After The Reckoning, I needed to take a break from Bingo since my upcoming selections were not what I needed after a tragic medieval Welsh history novel. One was too dark, one was another novel set in medieval Britain and I figured I needed something different as a palate cleanser. It also seemed like the perfect excuse to fit in The Reluctant Queen, the second part of the Queens of Renthia trilogy, which I had started shortly before Bingo but then couldn’t’ fit into any categories.
I am happy to say that this was a case of a second novel holding up after a promising first start, and I think at least part of it is that Durst takes a different approach by adding new main characters. I quite like Daleina but the second novel doesn’t purely involve following her rule; instead it takes some of the parts that made the first one interesting, and does those in a new and different way.
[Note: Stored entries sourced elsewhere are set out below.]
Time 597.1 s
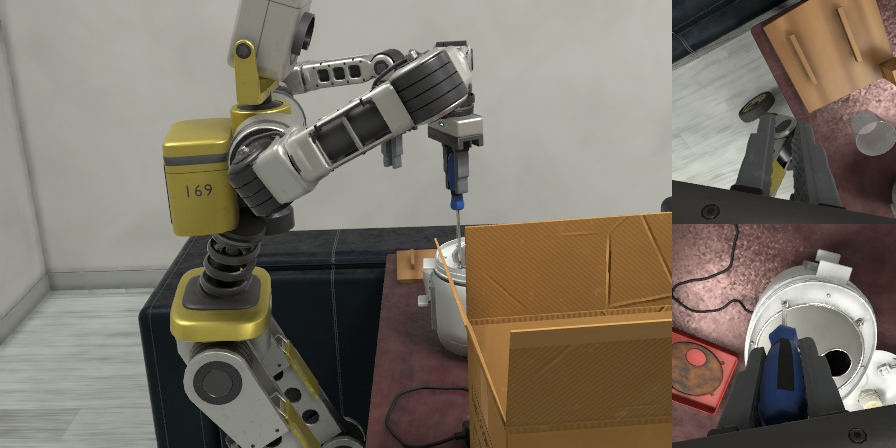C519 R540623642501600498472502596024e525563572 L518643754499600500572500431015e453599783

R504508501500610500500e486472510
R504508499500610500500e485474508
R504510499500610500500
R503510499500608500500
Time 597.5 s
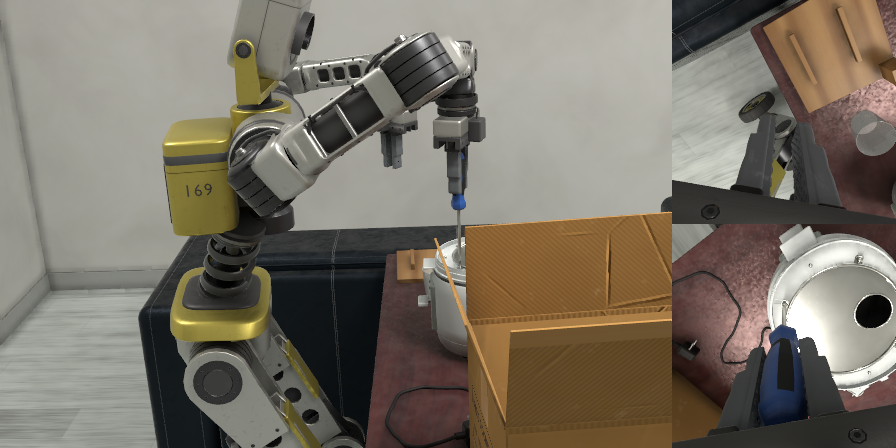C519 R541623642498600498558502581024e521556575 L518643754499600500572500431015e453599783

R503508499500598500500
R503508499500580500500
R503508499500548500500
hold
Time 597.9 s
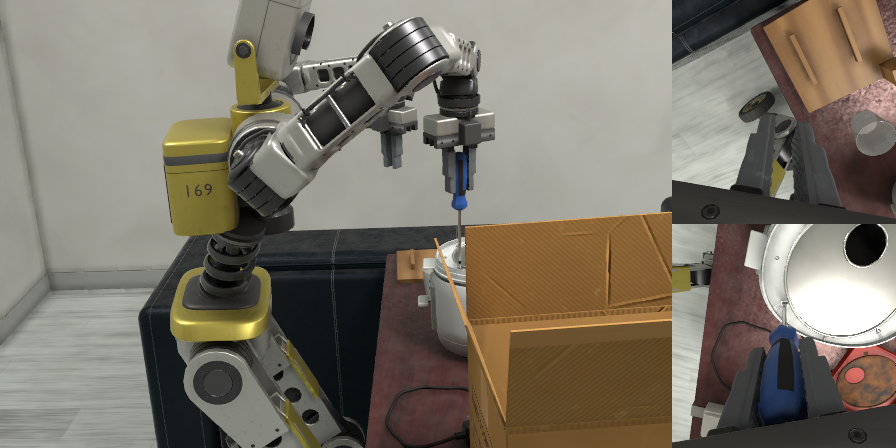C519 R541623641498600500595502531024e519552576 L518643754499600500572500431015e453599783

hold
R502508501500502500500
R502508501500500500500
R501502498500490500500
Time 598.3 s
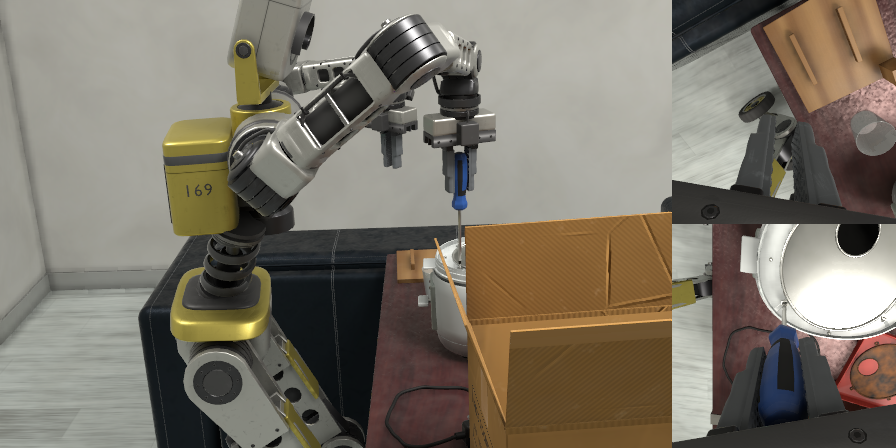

After the massacre at the coronation, the kingdom has no heirs so if anything happens to Daleina, the kingdom of Aratay will be in grave danger with no line of succession. While some champions have already started training new candidates, a health scare reminds Daleina of the kingdom’s vulnerability, and leads to accelerated timeline for finding new heirs. The Academy is down to its youngest candidates who still need years of training to be ready, and even these are reduced in number: after the massacre, many reconsidered their desire to be heirs and potentially queen.
Ven, Daleina’s champion, sees it as his duty to find an heir for Daleina, and decides to take a different approach. He will find someone that had previously been overlooked – not someone that had been tested and deemed too weak to train, but someone had never even been tested. He actually finds just such a candidate in Naelin, a mother of two whose husband is a bit of a well-meaning con-artist. His exposure of her powers is the final straw in their marriage, though Ven does eventually persuade Naelin to come to the capital. While she has no interest in becoming heir, she realizes that the amount of power she has is dangerous if untrained so she wants to learn to at least control it enough to prevent doing anything drastic while protecting her children – such as accidentally calling an earth spirit powerful enough to cause an earthquake.
I was pleasantly surprised by the unexpected shift in direction, and quite enjoyed the additional characters introduced in this novel. I still prefer Daleina to Naelin but it was interesting to see a very different view of power. Daleina always felt she had a duty to her country so though she was less powerful than many of her peers, she worked incredibly hard to become someone that could help her country. Naelin, on the other hand, has enormous power but was always more focused on living a simple life after a childhood tragedy. Durst already started showing that in many ways the training approach of the academies was too narrow, thus almost missing out on someone like Daleina. In this one, Ven, Daleina and Hanna have to figure out how to train someone older and set in her ways for the good of the kingdom, all while on a clock and dealing with neighboring countries and court intrigues.
The first novel of course has the advantage of setting up the world and the newness and excitement that comes from a reader learning about how things work, but this was a good follow up that kept the narrative going in an interesting direction. I also quite enjoyed the introduction of the new poison master. Daleina and so many of the people around her are good and dutiful, so it was entertaining to see someone so amoral in their midst but still on their side.